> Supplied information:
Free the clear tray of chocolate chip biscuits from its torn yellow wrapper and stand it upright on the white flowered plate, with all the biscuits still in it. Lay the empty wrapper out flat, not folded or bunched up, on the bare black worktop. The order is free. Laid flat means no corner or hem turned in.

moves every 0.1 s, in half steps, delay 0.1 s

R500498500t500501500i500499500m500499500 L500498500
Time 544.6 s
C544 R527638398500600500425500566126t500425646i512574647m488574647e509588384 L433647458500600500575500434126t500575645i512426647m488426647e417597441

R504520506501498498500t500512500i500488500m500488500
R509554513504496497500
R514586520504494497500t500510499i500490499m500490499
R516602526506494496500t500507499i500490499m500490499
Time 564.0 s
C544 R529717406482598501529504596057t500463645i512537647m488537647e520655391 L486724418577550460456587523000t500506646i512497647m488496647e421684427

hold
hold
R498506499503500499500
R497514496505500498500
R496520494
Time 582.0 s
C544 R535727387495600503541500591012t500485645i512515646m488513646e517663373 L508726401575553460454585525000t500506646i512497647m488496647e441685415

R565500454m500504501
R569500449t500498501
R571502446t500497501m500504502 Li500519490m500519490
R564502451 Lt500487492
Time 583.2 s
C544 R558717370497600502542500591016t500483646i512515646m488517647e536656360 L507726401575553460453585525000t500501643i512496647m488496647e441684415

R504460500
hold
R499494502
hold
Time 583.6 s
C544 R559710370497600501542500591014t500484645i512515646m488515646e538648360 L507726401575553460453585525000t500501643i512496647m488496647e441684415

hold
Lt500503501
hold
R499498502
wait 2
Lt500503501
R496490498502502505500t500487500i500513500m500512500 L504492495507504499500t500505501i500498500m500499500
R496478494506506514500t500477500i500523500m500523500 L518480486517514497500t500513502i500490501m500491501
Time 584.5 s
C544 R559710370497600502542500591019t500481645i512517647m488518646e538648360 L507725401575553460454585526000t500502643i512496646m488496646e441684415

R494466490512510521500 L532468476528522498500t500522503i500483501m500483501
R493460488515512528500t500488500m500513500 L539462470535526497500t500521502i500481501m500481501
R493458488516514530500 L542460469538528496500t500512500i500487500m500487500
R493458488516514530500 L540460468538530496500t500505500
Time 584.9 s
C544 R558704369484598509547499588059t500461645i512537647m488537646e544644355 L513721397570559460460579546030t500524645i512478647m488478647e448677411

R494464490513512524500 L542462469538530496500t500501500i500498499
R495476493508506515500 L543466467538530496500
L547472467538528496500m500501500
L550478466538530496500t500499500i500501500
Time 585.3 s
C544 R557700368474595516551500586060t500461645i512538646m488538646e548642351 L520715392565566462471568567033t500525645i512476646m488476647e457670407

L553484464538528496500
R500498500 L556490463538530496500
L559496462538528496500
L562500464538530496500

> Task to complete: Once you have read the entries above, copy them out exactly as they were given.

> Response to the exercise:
Free the clear tray of chocolate chip biscuits from its torn yellow wrapper and stand it upright on the white flowered plate, with all the biscuits still in it. Lay the empty wrapper out flat, not folded or bunched up, on the bare black worktop. The order is free. Laid flat means no corner or hem turned in.

moves every 0.1 s, in half steps, delay 0.1 s

R500498500t500501500i500499500m500499500 L500498500
Time 544.6 s
C544 R527638398500600500425500566126t500425646i512574647m488574647e509588384 L433647458500600500575500434126t500575645i512426647m488426647e417597441

R504520506501498498500t500512500i500488500m500488500
R509554513504496497500
R514586520504494497500t500510499i500490499m500490499
R516602526506494496500t500507499i500490499m500490499
Time 564.0 s
C544 R529717406482598501529504596057t500463645i512537647m488537647e520655391 L486724418577550460456587523000t500506646i512497647m488496647e421684427

hold
hold
R498506499503500499500
R497514496505500498500
R496520494
Time 582.0 s
C544 R535727387495600503541500591012t500485645i512515646m488513646e517663373 L508726401575553460454585525000t500506646i512497647m488496647e441685415

R565500454m500504501
R569500449t500498501
R571502446t500497501m500504502 Li500519490m500519490
R564502451 Lt500487492
Time 583.2 s
C544 R558717370497600502542500591016t500483646i512515646m488517647e536656360 L507726401575553460453585525000t500501643i512496647m488496647e441684415

R504460500
hold
R499494502
hold
Time 583.6 s
C544 R559710370497600501542500591014t500484645i512515646m488515646e538648360 L507726401575553460453585525000t500501643i512496647m488496647e441684415

hold
Lt500503501
hold
R499498502
wait 2
Lt500503501
R496490498502502505500t500487500i500513500m500512500 L504492495507504499500t500505501i500498500m500499500
R496478494506506514500t500477500i500523500m500523500 L518480486517514497500t500513502i500490501m500491501
Time 584.5 s
C544 R559710370497600502542500591019t500481645i512517647m488518646e538648360 L507725401575553460454585526000t500502643i512496646m488496646e441684415

R494466490512510521500 L532468476528522498500t500522503i500483501m500483501
R493460488515512528500t500488500m500513500 L539462470535526497500t500521502i500481501m500481501
R493458488516514530500 L542460469538528496500t500512500i500487500m500487500
R493458488516514530500 L540460468538530496500t500505500
Time 584.9 s
C544 R558704369484598509547499588059t500461645i512537647m488537646e544644355 L513721397570559460460579546030t500524645i512478647m488478647e448677411

R494464490513512524500 L542462469538530496500t500501500i500498499
R495476493508506515500 L543466467538530496500
L547472467538528496500m500501500
L550478466538530496500t500499500i500501500
Time 585.3 s
C544 R557700368474595516551500586060t500461645i512538646m488538646e548642351 L520715392565566462471568567033t500525645i512476646m488476647e457670407

L553484464538528496500
R500498500 L556490463538530496500
L559496462538528496500
L562500464538530496500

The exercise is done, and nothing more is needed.